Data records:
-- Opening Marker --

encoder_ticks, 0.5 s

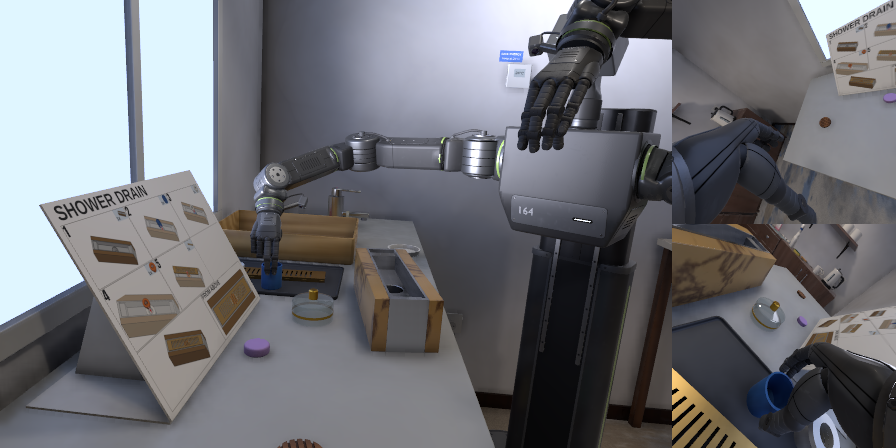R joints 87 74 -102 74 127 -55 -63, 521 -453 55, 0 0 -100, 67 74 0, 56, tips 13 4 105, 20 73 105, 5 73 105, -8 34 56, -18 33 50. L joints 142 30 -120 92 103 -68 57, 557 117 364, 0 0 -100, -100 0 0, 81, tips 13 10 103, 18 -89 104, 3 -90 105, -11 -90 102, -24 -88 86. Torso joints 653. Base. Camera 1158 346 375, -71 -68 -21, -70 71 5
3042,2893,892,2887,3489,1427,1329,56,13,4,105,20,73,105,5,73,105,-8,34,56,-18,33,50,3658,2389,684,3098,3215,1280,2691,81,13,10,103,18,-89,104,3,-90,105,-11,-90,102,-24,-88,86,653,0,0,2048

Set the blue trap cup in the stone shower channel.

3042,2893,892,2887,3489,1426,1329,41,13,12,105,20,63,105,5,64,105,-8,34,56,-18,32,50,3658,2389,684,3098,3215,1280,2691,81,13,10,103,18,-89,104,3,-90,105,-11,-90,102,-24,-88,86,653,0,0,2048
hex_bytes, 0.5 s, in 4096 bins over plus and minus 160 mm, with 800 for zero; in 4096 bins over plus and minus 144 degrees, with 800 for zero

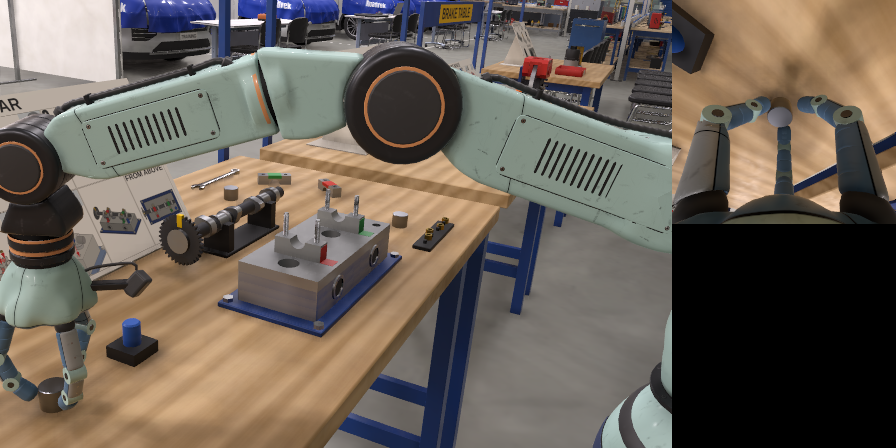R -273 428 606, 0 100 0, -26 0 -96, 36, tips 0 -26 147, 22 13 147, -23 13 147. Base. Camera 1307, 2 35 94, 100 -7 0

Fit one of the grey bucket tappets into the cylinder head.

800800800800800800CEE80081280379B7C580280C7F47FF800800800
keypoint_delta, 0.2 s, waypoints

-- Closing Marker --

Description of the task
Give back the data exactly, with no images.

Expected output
encoder_ticks, 0.5 s

R joints 87 74 -102 74 127 -55 -63, 521 -453 55, 0 0 -100, 67 74 0, 56, tips 13 4 105, 20 73 105, 5 73 105, -8 34 56, -18 33 50. L joints 142 30 -120 92 103 -68 57, 557 117 364, 0 0 -100, -100 0 0, 81, tips 13 10 103, 18 -89 104, 3 -90 105, -11 -90 102, -24 -88 86. Torso joints 653. Base. Camera 1158 346 375, -71 -68 -21, -70 71 5
3042,2893,892,2887,3489,1427,1329,56,13,4,105,20,73,105,5,73,105,-8,34,56,-18,33,50,3658,2389,684,3098,3215,1280,2691,81,13,10,103,18,-89,104,3,-90,105,-11,-90,102,-24,-88,86,653,0,0,2048

Set the blue trap cup in the stone shower channel.

3042,2893,892,2887,3489,1426,1329,41,13,12,105,20,63,105,5,64,105,-8,34,56,-18,32,50,3658,2389,684,3098,3215,1280,2691,81,13,10,103,18,-89,104,3,-90,105,-11,-90,102,-24,-88,86,653,0,0,2048
hex_bytes, 0.5 s, in 4096 bins over plus and minus 160 mm, with 800 for zero; in 4096 bins over plus and minus 144 degrees, with 800 for zero

R -273 428 606, 0 100 0, -26 0 -96, 36, tips 0 -26 147, 22 13 147, -23 13 147. Base. Camera 1307, 2 35 94, 100 -7 0

Fit one of the grey bucket tappets into the cylinder head.

800800800800800800CEE80081280379B7C580280C7F47FF800800800
keypoint_delta, 0.2 s, waypoints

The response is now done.